Впереди, за красноватыми грядами песков, в ярком, слепящем свете стала прорисовываться большая река. Амударья, догадалась я. Еще в большем отдалении, смутно-смутно прорисовывались берег и синяя гладь Аральского моря. Медленно надвигался оазис, хлопковые и рисовые поля Хорезма, Каракалпакии. Вскоре Петик спросил:

— Мама, почему большая река кривая, а другие реки прямые?

— Прямые реки — это каналы, — сказала я.

— Каналы строит мой папа. А кто построил большую реку?

— Никто. Она сама получилась.

— Она сама себя построила? — Это его озадачило, и он замолчал.

Оазис медленно проплыл под нами. Пески внизу теперь были серые. Дмитрий спал. Вдруг потянулись могучие хребты Кавказа — мрачные пики, ледники, похожие на белых осьминогов, ущелья и реки, извивающиеся среди склонов, и бархатно-зеленые склоны, — здешние леса по всем статьям затмевали изреженные тянь-шаньские, — и облака, причалившие к скалам. Петик обмяк и мирно посапывал, приткнувшись к иллюминатору. Слишком много впечатлений.

В Симферополе мы взяли такси.

— Полчаса катаемся по городу, затем — Форос, — распорядился Дмитрий. И назвал два симферопольских адреса.

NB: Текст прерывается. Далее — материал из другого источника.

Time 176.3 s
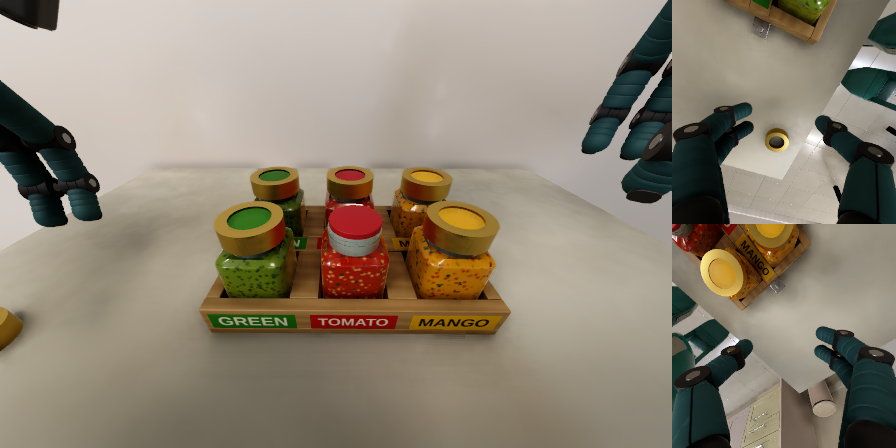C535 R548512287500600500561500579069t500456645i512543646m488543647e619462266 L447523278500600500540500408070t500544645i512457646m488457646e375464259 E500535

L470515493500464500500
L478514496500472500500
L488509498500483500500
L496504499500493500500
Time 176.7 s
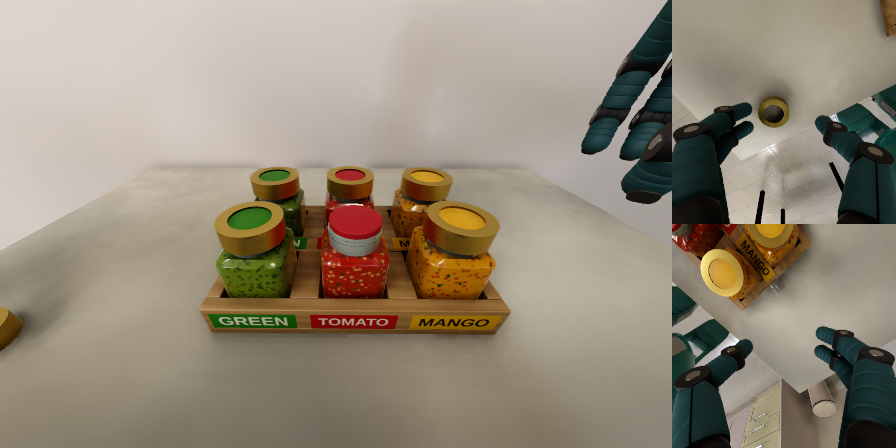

До войны его мать жила в Симферополе, и он здесь родился. Эвакуировались они своевременно. Их дом остался цел, был цел и сейчас; сохранился и родильный дом, в котором Дмитрий Павлович Голубев криком оповестил мир о своем появлении на свет. У родильного дома мы остановились. Дмитрий вышел из машины и прошелся вдоль фасада. Серое непритязательное здание. Я нарочно не вышла с ним вместе, не стала мешать ему сосредоточиться на чем-то своем, о чем, наверное, а рассказать нельзя. Он был задумчив и скоро вернулся.

— Ну и как? Почувствовал, что твои корни здесь?

— Еще нет, — сказал он с удивлением. — Отчего-то я не взволнован. Я совсем спокоен. Я черств, как чурбан.

— Папа, почему мама сказала, что ты родился в этом доме, а про меня сказала, что меня принес аист? Тебя кто родил? — спросил Петя.

— Меня родила моя мама, а твоя бабушка — баба Лида.

— А меня родил аист.

Я не стала его разубеждать. Мы пересекли реку Салгир, почти сухую, каменистое русло которой тысячи раз переходила Лидия Ивановна, сейчас — баба Лида, а в те годы — школьница, девчонка. Я не могла представить строгую, энергичную бабу Лиду девчонкой и школьницей. Лично мне те симферопольские улицы, по которым мы проезжали, напоминали Ташкент до землетрясения: глинобит еще не был заменен железобетоном, и одноэтажные дома в самом центре полуторамиллионного города были милы и провинциальны в своей непритязательности.